Bexlosteride

Clinical data
- Other names: LY 300502
- Routes of administration: Oral
- ATC code: none;

Legal status
- Legal status: In general: uncontrolled;

Identifiers
- IUPAC name (4aR,10bR)-8-Chloro-4-methyl-1,4,4a,5,6,10b-hexahydrobenzo[f]quinolin-3(2H)-one;
- CAS Number: 148905-78-6;
- PubChem CID: 166562;
- ChemSpider: 145762;
- UNII: 36X732P4P0;
- ChEMBL: ChEMBL24955;

Chemical and physical data
- Formula: C_{14}H_{16}ClNO
- Molar mass: 249.74 g·mol^{−1}
- 3D model (JSmol): Interactive image;
- SMILES CN1[C@@H]2CCc3cc(ccc3[C@H]2CCC1=O)Cl;
- InChI InChI=1S/C14H16ClNO/c1-16-13-6-2-9-8-10(15)3-4-11(9)12(13)5-7-14(16)17/h3-4,8,12-13H,2,5-7H2,1H3/t12-,13-/m1/s1; Key:WQBIOEFDDDEARX-CHWSQXEVSA-N;

= Bexlosteride =

Chemical compound

Bexlosteride is a potent and noncompetitive inhibitor of the enzyme 5α-reductase related to finasteride and dutasteride. It is selective for the type I isoform of the enzyme. It advanced to Phase III clinical trials, but development was halted at that stage, and it was never marketed.

==Synthesis==
The synthesis of Bexlosteride has been reported in the literature.

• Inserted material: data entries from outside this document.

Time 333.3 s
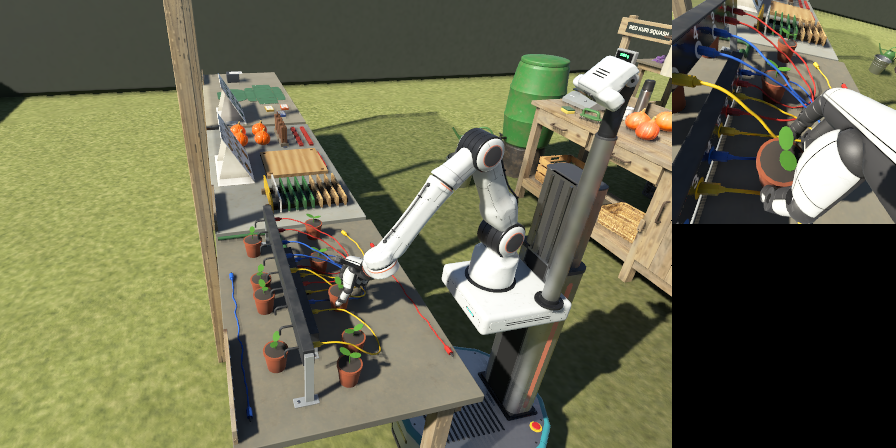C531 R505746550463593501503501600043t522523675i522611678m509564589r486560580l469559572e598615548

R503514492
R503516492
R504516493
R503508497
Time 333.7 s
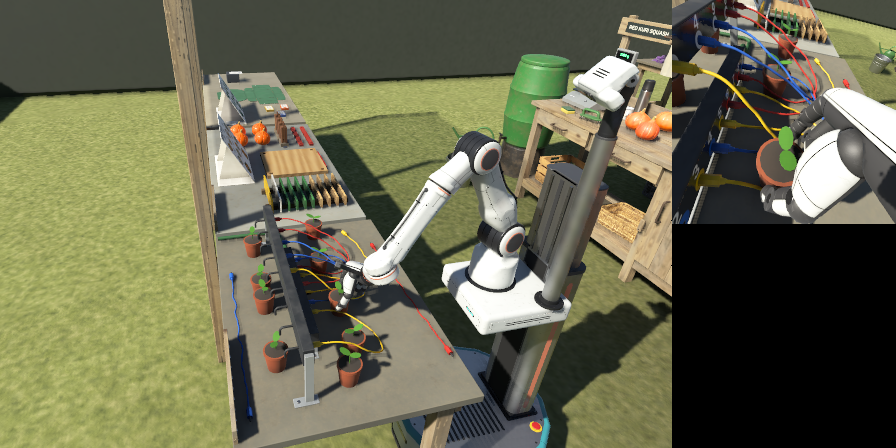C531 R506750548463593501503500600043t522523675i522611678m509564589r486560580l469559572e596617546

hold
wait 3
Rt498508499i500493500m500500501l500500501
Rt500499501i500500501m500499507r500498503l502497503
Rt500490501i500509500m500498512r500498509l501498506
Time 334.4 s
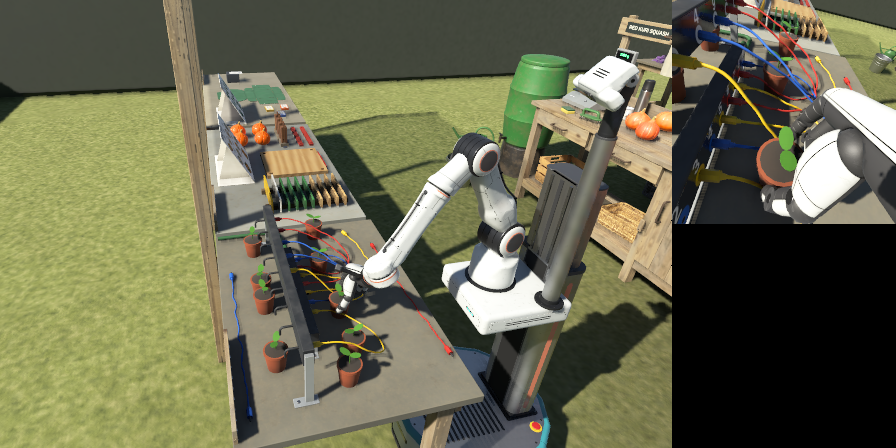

FGI of 6-Chloro-2-tetralone [17556-18-2] (1) to its enamine by reaction with pyrrolidine (or with the chiral amine 1-phenethylamine to ensure enantioselectivity) gives 1-(6-chloro-3,4-dihydronaphthalen-2-yl)pyrrolidine [54670-11-0] (2). Reaction with acrylamide [79-06-1] would be expected to be a 2-phase process. First a conjugate Michael addition occurs followed by displacement of pyrrolidine by the amide nitrogen to form an unsaturated lactam. The product of this step is called 8-chloro-1,4,5,6-tetrahydrobenzo[f]quinolin-3(2H)-one, PC10466539 (3). The lactam-olefin at the ring junction is reduced with triethylsilane in the presence of trifluoroacetic acid. The saturated lactam consists largely of racemic isomer with the trans ring junction. Alkylation of the lactam nitrogen with methyl halide in the presence of base gives 8-Chloro-4-methyl-1,4,4a,5,6,10b-hexahydrobenzo[f]quinolin-3(2H)-one [152323-03-0] (4). Treatment with methanol opens the lactam ring to yield the corresponding methyl ester, PC10826711 (5). The amino-ester is next resolved via its ditoluyl tartrate salt giving PC10516975 (6). Finally, heating with sodium carbonate regenerates the lactam ring to afford Bexlosteride (7).

N.B. The starting tetralone finds dual use in the synthesis of 6-CAT.